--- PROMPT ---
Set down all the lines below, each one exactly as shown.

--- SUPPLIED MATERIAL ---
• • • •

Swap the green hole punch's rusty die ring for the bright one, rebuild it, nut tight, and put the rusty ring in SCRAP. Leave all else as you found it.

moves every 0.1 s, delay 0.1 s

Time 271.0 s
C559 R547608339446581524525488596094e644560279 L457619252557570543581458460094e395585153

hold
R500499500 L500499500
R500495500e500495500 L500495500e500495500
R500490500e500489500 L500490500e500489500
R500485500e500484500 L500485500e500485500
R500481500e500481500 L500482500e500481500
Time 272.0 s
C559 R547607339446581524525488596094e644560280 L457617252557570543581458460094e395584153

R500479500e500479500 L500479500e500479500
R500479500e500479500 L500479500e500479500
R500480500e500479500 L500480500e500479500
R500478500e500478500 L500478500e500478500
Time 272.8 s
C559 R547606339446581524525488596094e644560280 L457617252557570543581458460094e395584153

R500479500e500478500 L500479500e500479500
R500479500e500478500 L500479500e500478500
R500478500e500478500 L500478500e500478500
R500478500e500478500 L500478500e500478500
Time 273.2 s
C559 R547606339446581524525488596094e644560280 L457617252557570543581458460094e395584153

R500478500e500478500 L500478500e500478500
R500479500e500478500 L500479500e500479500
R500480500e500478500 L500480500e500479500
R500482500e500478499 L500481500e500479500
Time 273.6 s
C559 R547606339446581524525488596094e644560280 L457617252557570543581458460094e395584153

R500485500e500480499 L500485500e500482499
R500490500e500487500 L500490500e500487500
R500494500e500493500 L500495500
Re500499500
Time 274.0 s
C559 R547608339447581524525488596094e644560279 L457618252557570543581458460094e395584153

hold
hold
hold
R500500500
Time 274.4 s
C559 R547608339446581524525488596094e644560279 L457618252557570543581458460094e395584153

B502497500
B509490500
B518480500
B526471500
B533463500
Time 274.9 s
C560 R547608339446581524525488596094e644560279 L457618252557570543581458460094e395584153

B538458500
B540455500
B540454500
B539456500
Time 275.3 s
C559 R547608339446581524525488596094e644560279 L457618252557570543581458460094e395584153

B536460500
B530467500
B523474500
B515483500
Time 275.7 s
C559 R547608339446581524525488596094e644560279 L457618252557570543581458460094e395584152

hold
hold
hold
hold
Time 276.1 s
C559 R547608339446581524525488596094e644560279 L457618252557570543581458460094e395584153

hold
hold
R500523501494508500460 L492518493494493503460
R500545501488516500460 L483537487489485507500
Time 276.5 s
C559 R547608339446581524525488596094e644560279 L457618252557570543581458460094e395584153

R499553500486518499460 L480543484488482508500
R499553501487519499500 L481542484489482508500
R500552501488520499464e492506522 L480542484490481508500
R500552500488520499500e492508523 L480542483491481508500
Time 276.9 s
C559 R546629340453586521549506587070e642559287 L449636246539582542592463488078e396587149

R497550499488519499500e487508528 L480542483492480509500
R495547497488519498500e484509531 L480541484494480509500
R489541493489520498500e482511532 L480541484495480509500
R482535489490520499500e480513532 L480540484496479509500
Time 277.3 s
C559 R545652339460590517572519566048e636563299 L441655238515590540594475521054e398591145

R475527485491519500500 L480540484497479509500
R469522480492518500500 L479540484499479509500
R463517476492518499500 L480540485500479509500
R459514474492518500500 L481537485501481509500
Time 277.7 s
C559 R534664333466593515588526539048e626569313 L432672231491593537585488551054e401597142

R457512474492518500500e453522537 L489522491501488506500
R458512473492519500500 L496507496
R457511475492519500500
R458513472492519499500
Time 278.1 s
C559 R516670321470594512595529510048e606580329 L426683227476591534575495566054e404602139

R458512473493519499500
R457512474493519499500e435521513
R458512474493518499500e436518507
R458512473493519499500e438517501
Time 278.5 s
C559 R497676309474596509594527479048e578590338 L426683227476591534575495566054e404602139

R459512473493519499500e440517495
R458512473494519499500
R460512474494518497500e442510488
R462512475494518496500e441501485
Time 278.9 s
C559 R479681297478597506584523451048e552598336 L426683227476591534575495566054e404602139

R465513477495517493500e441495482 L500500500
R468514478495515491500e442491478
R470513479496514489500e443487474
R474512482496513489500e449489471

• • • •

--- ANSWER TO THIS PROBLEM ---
Swap the green hole punch's rusty die ring for the bright one, rebuild it, nut tight, and put the rusty ring in SCRAP. Leave all else as you found it.

moves every 0.1 s, delay 0.1 s

Time 271.0 s
C559 R547608339446581524525488596094e644560279 L457619252557570543581458460094e395585153

hold
R500499500 L500499500
R500495500e500495500 L500495500e500495500
R500490500e500489500 L500490500e500489500
R500485500e500484500 L500485500e500485500
R500481500e500481500 L500482500e500481500
Time 272.0 s
C559 R547607339446581524525488596094e644560280 L457617252557570543581458460094e395584153

R500479500e500479500 L500479500e500479500
R500479500e500479500 L500479500e500479500
R500480500e500479500 L500480500e500479500
R500478500e500478500 L500478500e500478500
Time 272.8 s
C559 R547606339446581524525488596094e644560280 L457617252557570543581458460094e395584153

R500479500e500478500 L500479500e500479500
R500479500e500478500 L500479500e500478500
R500478500e500478500 L500478500e500478500
R500478500e500478500 L500478500e500478500
Time 273.2 s
C559 R547606339446581524525488596094e644560280 L457617252557570543581458460094e395584153

R500478500e500478500 L500478500e500478500
R500479500e500478500 L500479500e500479500
R500480500e500478500 L500480500e500479500
R500482500e500478499 L500481500e500479500
Time 273.6 s
C559 R547606339446581524525488596094e644560280 L457617252557570543581458460094e395584153

R500485500e500480499 L500485500e500482499
R500490500e500487500 L500490500e500487500
R500494500e500493500 L500495500
Re500499500
Time 274.0 s
C559 R547608339447581524525488596094e644560279 L457618252557570543581458460094e395584153

hold
hold
hold
R500500500
Time 274.4 s
C559 R547608339446581524525488596094e644560279 L457618252557570543581458460094e395584153

B502497500
B509490500
B518480500
B526471500
B533463500
Time 274.9 s
C560 R547608339446581524525488596094e644560279 L457618252557570543581458460094e395584153

B538458500
B540455500
B540454500
B539456500
Time 275.3 s
C559 R547608339446581524525488596094e644560279 L457618252557570543581458460094e395584153

B536460500
B530467500
B523474500
B515483500
Time 275.7 s
C559 R547608339446581524525488596094e644560279 L457618252557570543581458460094e395584152

hold
hold
hold
hold
Time 276.1 s
C559 R547608339446581524525488596094e644560279 L457618252557570543581458460094e395584153

hold
hold
R500523501494508500460 L492518493494493503460
R500545501488516500460 L483537487489485507500
Time 276.5 s
C559 R547608339446581524525488596094e644560279 L457618252557570543581458460094e395584153

R499553500486518499460 L480543484488482508500
R499553501487519499500 L481542484489482508500
R500552501488520499464e492506522 L480542484490481508500
R500552500488520499500e492508523 L480542483491481508500
Time 276.9 s
C559 R546629340453586521549506587070e642559287 L449636246539582542592463488078e396587149

R497550499488519499500e487508528 L480542483492480509500
R495547497488519498500e484509531 L480541484494480509500
R489541493489520498500e482511532 L480541484495480509500
R482535489490520499500e480513532 L480540484496479509500
Time 277.3 s
C559 R545652339460590517572519566048e636563299 L441655238515590540594475521054e398591145

R475527485491519500500 L480540484497479509500
R469522480492518500500 L479540484499479509500
R463517476492518499500 L480540485500479509500
R459514474492518500500 L481537485501481509500
Time 277.7 s
C559 R534664333466593515588526539048e626569313 L432672231491593537585488551054e401597142

R457512474492518500500e453522537 L489522491501488506500
R458512473492519500500 L496507496
R457511475492519500500
R458513472492519499500
Time 278.1 s
C559 R516670321470594512595529510048e606580329 L426683227476591534575495566054e404602139

R458512473493519499500
R457512474493519499500e435521513
R458512474493518499500e436518507
R458512473493519499500e438517501
Time 278.5 s
C559 R497676309474596509594527479048e578590338 L426683227476591534575495566054e404602139

R459512473493519499500e440517495
R458512473494519499500
R460512474494518497500e442510488
R462512475494518496500e441501485
Time 278.9 s
C559 R479681297478597506584523451048e552598336 L426683227476591534575495566054e404602139

R465513477495517493500e441495482 L500500500
R468514478495515491500e442491478
R470513479496514489500e443487474
R474512482496513489500e449489471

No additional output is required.